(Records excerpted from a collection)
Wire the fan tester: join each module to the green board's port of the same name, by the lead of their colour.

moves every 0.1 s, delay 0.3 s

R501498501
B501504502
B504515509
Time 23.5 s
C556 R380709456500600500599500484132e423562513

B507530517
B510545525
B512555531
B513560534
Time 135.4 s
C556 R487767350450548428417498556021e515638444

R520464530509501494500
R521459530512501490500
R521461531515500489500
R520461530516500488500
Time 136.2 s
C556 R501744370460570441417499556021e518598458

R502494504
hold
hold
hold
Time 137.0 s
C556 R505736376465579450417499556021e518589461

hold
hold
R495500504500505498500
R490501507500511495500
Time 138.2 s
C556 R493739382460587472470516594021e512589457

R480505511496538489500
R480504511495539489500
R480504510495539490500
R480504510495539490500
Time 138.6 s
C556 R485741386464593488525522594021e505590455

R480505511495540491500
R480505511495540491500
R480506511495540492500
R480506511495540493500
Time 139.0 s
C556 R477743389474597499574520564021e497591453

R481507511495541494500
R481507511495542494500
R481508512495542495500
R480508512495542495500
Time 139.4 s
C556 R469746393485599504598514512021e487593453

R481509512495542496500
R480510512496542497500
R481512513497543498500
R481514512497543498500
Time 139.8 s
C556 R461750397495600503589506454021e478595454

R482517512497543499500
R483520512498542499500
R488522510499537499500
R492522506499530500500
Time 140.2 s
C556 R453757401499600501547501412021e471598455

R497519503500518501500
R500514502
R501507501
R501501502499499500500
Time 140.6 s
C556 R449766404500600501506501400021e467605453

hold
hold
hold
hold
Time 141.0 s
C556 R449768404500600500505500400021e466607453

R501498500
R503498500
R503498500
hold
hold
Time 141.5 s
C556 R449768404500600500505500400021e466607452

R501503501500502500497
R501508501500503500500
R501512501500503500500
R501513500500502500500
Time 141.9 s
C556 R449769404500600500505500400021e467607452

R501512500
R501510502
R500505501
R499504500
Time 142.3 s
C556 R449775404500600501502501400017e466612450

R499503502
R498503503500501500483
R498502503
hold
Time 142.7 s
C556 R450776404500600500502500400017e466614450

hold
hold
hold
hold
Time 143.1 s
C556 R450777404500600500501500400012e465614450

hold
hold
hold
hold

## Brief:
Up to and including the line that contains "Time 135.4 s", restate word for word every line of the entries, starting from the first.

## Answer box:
Wire the fan tester: join each module to the green board's port of the same name, by the lead of their colour.

moves every 0.1 s, delay 0.3 s

R501498501
B501504502
B504515509
Time 23.5 s
C556 R380709456500600500599500484132e423562513

B507530517
B510545525
B512555531
B513560534
Time 135.4 s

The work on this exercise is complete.